White box test design techniques (Part 3)

Loop Testing

Loops considered as one of the important control structures in any programming language. As we have seen in the previous blog post, loops make path testing difficult by increasing the number of possible paths in programs.

For example, If a program routine has one loop, each iteration through that loop reveals a new path. However in every iteration, the same code is getting traversed again and again. Hence even smaller routines can have potentially large number of paths. This makes the testing very difficult around loops.

Also most of the cases bugs in these loops will make certain mandatory paths unable to execute and sometimes even create unwanted paths. This implies the importance of paying little more attention on testing around loops.

There are different ways in which we can achieve loop coverage. These methods differ based on type of loop.

  • Single loops

These are loops in which their loop body contains no other loops (the innermost loop in case of nested).

In order to have loop coverage, testers should exercise the tests given below.

  • Test 1 :Design a test in which loop body shouldn’t execute at all (i.e. zero iterations)
  • Test 2 :Design a test in which loop–control variable be negative (Negative number of iterations)
  • Test 3 :Design a test in which loop iterates only once
  • Test 4 :Design a test in which loop iterates twice
  • Test 5 :Design a test in which loop iterates certain number of times , say m where m < maximum number of iterations possible
  • Test 6 :Design a test in which loop iterates one less than the maximum number of iterations
  • Test 7 :Design a test in which loop iterates the maximum number of iterations
  • Test 8 :Design a test in which loop iterates one more than the maximum number of iterations

Consider the below code example which applies all the conditions specified.
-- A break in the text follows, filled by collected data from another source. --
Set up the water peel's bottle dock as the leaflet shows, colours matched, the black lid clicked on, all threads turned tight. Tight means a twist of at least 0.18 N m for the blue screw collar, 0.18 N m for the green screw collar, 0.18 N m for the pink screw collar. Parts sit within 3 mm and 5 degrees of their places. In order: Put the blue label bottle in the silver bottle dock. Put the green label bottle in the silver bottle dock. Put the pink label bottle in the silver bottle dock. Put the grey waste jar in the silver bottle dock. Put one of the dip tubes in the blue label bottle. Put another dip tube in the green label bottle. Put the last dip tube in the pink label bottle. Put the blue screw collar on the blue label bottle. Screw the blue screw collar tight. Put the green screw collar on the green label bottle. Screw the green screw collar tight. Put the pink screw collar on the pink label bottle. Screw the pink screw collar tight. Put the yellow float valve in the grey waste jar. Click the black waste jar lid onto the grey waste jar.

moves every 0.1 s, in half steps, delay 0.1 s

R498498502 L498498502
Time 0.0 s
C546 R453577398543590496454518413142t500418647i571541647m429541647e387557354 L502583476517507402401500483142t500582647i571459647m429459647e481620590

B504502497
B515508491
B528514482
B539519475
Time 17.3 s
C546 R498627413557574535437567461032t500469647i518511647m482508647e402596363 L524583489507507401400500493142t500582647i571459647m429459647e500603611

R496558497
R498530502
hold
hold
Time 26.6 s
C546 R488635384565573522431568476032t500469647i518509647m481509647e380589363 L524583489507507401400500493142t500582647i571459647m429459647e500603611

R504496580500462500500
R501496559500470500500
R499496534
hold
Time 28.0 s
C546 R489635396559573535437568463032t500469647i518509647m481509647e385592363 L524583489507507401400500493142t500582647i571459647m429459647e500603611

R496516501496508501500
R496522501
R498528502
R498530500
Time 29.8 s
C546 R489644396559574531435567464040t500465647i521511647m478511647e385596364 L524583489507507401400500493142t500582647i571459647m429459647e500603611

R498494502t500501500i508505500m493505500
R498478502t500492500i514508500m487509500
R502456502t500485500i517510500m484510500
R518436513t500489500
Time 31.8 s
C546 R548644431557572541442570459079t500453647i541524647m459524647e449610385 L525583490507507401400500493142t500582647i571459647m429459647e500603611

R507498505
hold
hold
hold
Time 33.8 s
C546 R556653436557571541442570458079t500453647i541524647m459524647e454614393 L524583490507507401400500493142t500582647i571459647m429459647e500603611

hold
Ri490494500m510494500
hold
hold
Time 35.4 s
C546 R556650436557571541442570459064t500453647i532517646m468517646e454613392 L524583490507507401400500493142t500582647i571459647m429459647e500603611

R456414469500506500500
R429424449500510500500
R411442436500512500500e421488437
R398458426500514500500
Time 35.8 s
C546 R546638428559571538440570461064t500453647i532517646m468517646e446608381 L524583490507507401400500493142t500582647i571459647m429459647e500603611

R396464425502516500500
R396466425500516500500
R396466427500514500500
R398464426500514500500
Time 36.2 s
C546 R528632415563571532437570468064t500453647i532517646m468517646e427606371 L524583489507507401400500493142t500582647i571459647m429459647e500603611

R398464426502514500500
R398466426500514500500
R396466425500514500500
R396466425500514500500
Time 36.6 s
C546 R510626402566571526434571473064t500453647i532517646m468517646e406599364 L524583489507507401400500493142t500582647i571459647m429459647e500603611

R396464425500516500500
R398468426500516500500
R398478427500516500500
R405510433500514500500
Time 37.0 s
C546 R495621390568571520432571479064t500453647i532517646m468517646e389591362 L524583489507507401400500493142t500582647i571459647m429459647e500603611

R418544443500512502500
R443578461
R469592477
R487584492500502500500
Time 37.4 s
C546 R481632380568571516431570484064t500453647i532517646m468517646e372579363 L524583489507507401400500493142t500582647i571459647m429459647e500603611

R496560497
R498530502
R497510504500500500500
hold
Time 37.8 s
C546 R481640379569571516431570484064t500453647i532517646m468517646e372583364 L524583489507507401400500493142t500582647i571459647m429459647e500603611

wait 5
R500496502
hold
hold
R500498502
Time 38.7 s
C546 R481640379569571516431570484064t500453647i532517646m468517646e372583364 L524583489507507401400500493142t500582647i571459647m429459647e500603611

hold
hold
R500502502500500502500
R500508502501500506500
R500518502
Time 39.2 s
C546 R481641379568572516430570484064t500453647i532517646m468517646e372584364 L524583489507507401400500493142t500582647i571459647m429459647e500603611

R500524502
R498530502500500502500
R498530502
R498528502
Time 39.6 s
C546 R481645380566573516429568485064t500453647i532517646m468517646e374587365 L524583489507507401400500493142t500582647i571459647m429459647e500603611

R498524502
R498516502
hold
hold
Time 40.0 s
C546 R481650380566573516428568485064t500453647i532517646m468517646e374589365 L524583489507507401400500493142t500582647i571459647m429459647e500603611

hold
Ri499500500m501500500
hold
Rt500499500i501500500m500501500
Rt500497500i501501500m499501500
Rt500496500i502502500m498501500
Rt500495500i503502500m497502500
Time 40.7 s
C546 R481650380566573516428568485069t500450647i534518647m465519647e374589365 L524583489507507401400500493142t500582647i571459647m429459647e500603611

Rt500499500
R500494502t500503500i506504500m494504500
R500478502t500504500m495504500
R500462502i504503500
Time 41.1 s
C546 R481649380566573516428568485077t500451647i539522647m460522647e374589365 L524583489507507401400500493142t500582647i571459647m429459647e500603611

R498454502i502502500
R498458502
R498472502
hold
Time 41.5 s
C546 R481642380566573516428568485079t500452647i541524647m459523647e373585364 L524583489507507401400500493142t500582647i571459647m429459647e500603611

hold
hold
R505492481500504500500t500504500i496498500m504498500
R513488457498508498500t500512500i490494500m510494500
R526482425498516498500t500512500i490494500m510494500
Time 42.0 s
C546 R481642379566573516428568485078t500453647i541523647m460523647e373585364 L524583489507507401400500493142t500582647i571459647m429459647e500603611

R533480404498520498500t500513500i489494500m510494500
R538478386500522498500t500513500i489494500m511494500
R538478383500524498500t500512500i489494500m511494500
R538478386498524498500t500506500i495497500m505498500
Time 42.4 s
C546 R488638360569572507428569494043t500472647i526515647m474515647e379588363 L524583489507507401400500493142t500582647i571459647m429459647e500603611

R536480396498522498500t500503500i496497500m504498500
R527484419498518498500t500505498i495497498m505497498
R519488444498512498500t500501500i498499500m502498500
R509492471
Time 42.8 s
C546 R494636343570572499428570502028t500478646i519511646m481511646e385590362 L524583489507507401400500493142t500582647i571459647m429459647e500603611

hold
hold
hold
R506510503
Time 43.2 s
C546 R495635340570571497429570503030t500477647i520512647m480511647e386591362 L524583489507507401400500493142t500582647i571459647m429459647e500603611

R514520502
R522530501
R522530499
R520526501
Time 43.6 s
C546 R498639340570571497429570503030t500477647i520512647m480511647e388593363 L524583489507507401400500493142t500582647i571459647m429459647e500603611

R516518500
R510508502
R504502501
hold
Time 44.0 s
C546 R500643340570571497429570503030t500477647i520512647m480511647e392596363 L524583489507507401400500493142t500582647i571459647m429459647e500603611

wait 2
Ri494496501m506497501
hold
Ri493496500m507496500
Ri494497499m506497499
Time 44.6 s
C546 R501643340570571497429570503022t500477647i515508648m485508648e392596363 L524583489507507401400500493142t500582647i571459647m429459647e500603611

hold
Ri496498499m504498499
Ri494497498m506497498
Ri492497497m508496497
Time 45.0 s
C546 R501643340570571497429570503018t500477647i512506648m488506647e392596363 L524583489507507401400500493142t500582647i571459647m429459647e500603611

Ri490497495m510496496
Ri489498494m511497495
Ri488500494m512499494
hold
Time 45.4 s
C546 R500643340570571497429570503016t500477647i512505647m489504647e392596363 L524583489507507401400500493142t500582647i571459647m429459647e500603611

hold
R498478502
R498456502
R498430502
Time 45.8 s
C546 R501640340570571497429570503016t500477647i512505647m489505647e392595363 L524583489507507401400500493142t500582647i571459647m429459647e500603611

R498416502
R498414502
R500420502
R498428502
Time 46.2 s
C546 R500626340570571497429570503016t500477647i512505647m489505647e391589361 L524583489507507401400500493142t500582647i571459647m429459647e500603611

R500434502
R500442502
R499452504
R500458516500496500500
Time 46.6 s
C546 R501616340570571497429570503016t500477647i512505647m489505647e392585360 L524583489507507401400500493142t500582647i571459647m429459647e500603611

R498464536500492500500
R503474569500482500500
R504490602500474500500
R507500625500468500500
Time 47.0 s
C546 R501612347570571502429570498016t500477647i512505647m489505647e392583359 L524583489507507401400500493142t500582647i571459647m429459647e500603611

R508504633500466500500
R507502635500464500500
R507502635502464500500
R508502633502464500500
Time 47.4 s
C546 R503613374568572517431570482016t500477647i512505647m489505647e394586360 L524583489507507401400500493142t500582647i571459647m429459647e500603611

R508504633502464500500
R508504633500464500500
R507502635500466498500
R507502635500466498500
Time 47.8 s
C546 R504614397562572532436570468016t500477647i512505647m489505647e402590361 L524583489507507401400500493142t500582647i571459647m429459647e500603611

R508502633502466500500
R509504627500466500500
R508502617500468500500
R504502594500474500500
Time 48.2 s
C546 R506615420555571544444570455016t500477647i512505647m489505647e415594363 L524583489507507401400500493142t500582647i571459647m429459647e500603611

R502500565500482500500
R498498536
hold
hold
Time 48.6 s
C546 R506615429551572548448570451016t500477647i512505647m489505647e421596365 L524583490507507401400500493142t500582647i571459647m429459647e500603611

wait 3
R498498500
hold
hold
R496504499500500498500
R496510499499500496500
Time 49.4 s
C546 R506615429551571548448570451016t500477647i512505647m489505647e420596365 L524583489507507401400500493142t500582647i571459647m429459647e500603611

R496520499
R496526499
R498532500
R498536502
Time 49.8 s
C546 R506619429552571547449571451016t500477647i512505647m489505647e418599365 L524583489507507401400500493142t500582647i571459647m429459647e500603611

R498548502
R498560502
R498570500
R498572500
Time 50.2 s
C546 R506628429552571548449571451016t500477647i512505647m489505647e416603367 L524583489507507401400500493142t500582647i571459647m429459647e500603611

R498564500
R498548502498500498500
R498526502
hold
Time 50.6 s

public class SimpleLoopTest {
private int[] numbers = {5,-77,8,-11,4,1,-20,6,2,10};
    /** Compute total of  positive numbers in the array
     *  @param numItems number of items to total.
    public int findSum(int numItems)
        int total = 0;
        if (numItems <= 10)
            for (int count=0; count < numItems; count = count + 1)
              if (numbers[count] > 0)
                    total = total + numbers[count];
        return total;


public class TestPass extends TestCase {
    public void testname() throws Exception {
        SimpleLoopTest s = new SimpleLoopTest();        
        assertEquals(0, s.findSum(0));    //Test 1
        assertEquals(0, s.findSum(-1));   //Test 2
        assertEquals(5, s.findSum(1));    //Test 3
        assertEquals(5, s.findSum(2));    //Test 4
        assertEquals(17, s.findSum(5));   //Test 5
        assertEquals(26, s.findSum(9));   //Test 6
        assertEquals(36, s.findSum(10));  //Test 7
        assertEquals(0, s.findSum(11));   //Test 8


  • Nested Loops

A nested loop is a loop within a loop.

The outer loop changes only after the inner loop is completely finished / interrupted.

In this case, test cases should be designed in such a way that

  • Start at the innermost loop. Set all the outer loops to their minimum values.
  • Perform Simple loop testing on the innermost loop (Test3 / Test4 / Test5 / Test6 / Test7).
  • Continue till all the loops tested
  • Concatenated loops

Two loops are concatenated if it’s possible to reach one after exiting the other on same path from entrance to exit. Sometimes these two loops are independent to each other. In those cases we can apply the design techniques specified as part of single loop testing.

But if the iteration values in one loop are directly or indirectly related to the iteration values of another loop and they can occur on the same path, then we can consider them as nested loops.

  • Unstructured Loops

This kind of loops occurs through the use of code that jumps into and out of loops. These loops are also termed as knotted / Horrible (Beizer, 1984) loops. It is highly recommended to avoid these kind of loops/ redesign them in code.

Efficient testing of knotted loops are not practical in most of the scenarios.